Après avoir ouvert les portes au public en mai dernier, l’exposition Afrique, Les religions de l’extase s’installe dans la durée au Musée d’ethnographie de Genève (Suisse) pour se clôturer le 6 janvier 2019.
Sans avoir l’ambition de la synthèse, la manifestation suggère et rend l’image de la diversité et de l’évolution des courants spirituels d’un continent qui demeure le plus encré à ses traditions et la fois le plus ouverts aux apports extérieurs.
Ce qui a fait de l’Afrique, au fil des siècles, la terre du sacré par excellence. La présence de la surnature est immanente au quotidien de ses populations et non circonscrite à la durée des rituels. Ceux-ci établissent et renforcent les liens des vivants avec les forces invisibles du cosmos, les ancêtres du groupe en premier lieu.
D’où des systèmes de croyances complexes et sophistiqués, que l’on appelle souvent « animisme ». Dans ce contexte, l’existence éventuelle d’une divinité primordiale ne saura pas se confondre en la foi en un dieu unique censé s’imposer sur l’ensemble de l’humanité.
Témoignage de la force de cette spiritualité, le rayonnement des dieux d’Afrique hors du continent suite à la traite transatlantique, ou aux flux migratoires anciens et contemporains, a donné lieu à une multiplication de formes religieuses, syncrétiques ou moins, toutes de matrice africaine.
Ces métissages et rencontres des populations on produit une superposition de croyances qui se chevauchent ou coexistent.
Rendre cette richesse et diversité dans la structure d’une exposition, tel a été le pari d’Afrique, Les religions de l’extase. Il s’agissait ainsi de passer en revue les courant différents apparus dans le temps et dans les espaces géographiques suite à la déportation en captivité ou aux mouvements diasporiques, y comprises les formes rares mais importantes à base monothéiste.
Les organisateurs de la manifestation ont concentré l’attention sur la conception d’une scénographie adéquate. Photographies et vidéos ont été privilégiées pour mieux saisir les « instants particuliers » de l’expérience religieuse.
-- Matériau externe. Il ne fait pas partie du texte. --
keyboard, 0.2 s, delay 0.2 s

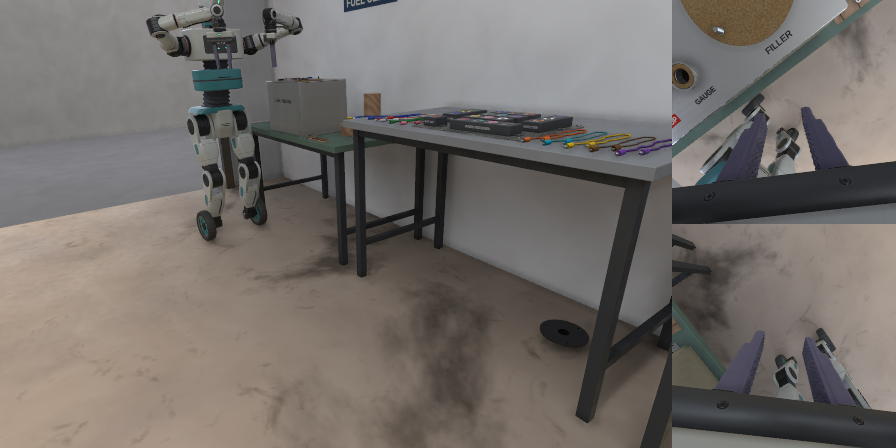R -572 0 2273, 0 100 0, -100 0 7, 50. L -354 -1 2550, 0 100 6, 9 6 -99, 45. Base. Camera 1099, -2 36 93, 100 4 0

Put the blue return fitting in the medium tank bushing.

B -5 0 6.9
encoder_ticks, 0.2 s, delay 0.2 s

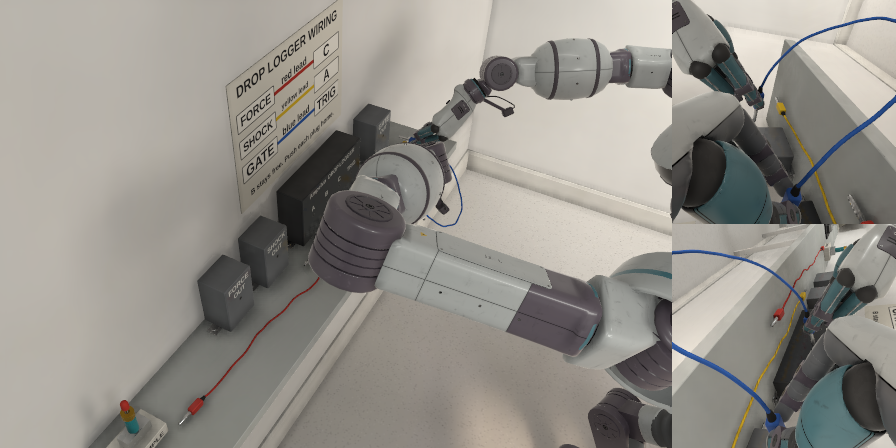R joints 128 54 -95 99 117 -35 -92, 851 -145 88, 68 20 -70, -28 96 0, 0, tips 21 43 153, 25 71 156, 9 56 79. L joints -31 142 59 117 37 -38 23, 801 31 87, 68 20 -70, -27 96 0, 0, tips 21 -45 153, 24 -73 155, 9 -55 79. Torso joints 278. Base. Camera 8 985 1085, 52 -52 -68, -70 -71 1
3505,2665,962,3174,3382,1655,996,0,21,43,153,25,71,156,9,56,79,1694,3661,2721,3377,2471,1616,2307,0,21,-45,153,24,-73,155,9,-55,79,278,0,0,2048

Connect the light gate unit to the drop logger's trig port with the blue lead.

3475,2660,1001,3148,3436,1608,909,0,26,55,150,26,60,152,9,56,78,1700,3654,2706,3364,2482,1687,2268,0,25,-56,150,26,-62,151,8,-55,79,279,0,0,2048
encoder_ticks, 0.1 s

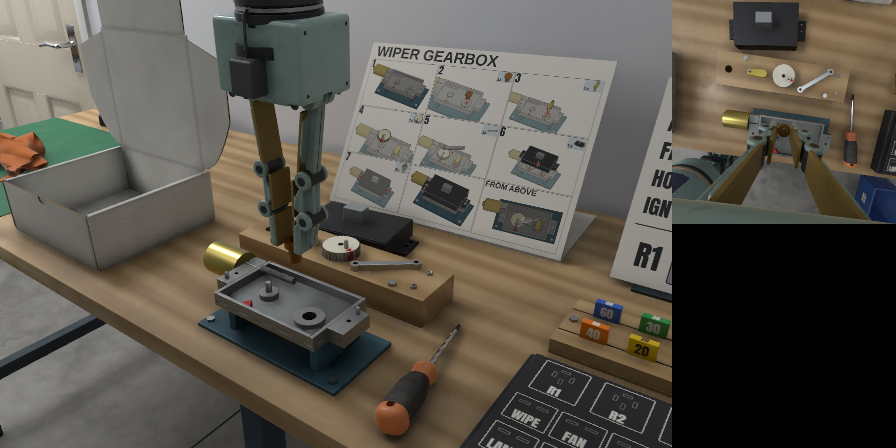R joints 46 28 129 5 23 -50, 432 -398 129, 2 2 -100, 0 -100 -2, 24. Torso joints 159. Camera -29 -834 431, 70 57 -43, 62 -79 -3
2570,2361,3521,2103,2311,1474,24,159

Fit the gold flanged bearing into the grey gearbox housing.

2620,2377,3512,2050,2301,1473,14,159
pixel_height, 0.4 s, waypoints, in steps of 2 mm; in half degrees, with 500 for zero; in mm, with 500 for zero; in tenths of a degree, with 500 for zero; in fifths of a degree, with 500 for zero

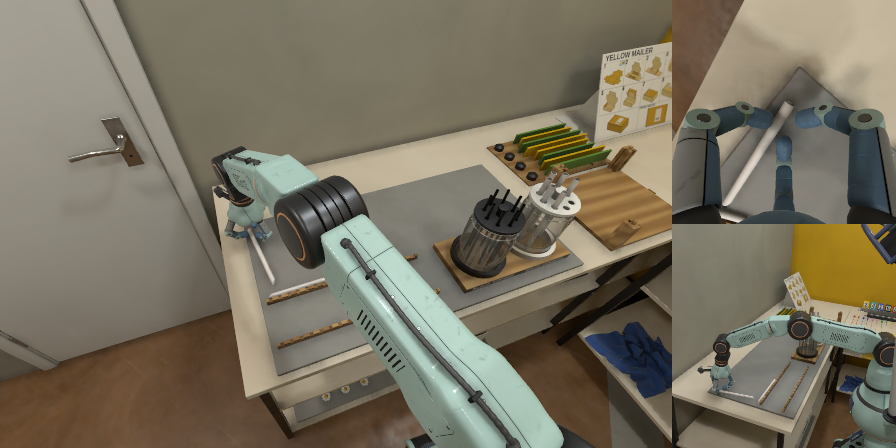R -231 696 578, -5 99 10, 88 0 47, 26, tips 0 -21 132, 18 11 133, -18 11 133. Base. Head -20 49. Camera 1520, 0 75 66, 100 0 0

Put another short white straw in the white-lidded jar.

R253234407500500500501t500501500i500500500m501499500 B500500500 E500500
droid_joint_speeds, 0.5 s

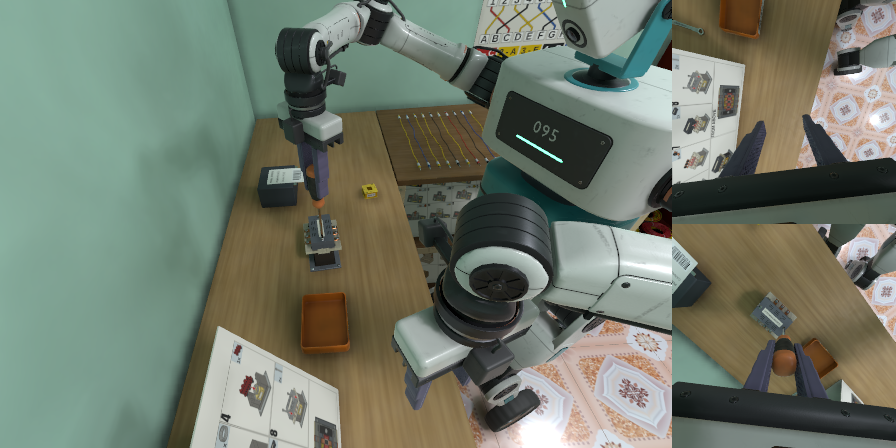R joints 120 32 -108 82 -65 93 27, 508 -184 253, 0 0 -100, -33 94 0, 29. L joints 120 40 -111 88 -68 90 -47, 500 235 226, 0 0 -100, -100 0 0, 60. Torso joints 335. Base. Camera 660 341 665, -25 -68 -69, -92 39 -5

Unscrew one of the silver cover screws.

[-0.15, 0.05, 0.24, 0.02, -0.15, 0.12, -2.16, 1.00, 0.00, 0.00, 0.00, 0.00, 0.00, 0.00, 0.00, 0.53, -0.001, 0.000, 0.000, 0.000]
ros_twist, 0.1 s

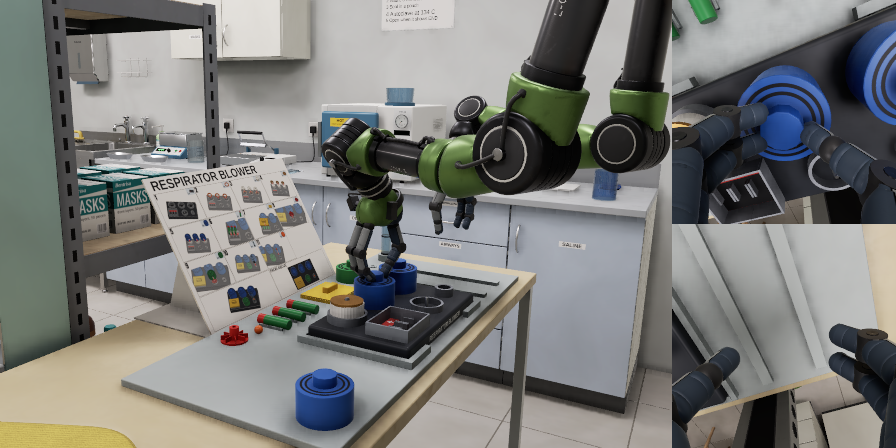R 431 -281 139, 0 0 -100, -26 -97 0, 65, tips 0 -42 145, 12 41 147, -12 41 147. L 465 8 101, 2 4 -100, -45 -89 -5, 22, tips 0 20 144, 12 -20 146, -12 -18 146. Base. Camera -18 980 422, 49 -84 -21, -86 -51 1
Un regard de choix a été porté sur les communautés des fidèles de la diaspora : le photographe Christian Lutz est parti à la rencontre des kimbanguistes congolais, des mourides sénégalais et des orthodoxes érythréens à Genève.
On pourra visionner des images vidéo avec interview filmées, qui ont été tournées en 2017 en
Zambie et au Bénin et d’autres, moins récentes, reportées d’Haïti et du Québec. Le public pourra notamment apprécier le rituels de sacrifice aux ancêtres des Louvale zambiens, où les masques, « sacrement sur le parcours d’une vie », suscitent effroi ou respect des esprits qui les habitent.
L’exposition est structurée en quatre sections : Les monothéismes en Afrique ; La divination, la mort et les ancêtres ; Faire corps avec les esprits : la transe de possession ; Les univers magico-religieux, un enchevêtrement de forces.
Le troisième volet, avec une vidéo de Theo Eshetu sur le culte des Zar en Ethiopie et des photos sur le vaudou au Bénin et en Haïti, se focalise sur la « transition » (d’où l’expression transe) dans un état second suite à la « descente » sur terre de l’esprit qui saisit le corps de l’humain… Il explique le titre donné la manifestation, l’extase étant un temps de communication intense avec les forces divines, pendant lequel le possédé est hors de soi et en dehors du monde réel.
La section consacrée à La divination, la mort et les ancêtres met en évidence d’autres aspects concernant les contacts avec l’invisible impliquant l’ensemble des communautés dans le déroulement du rite. On comprend ainsi le sens étymologique du mot religion, une pratique qui rassemble les vivants dans les activités cultuelles.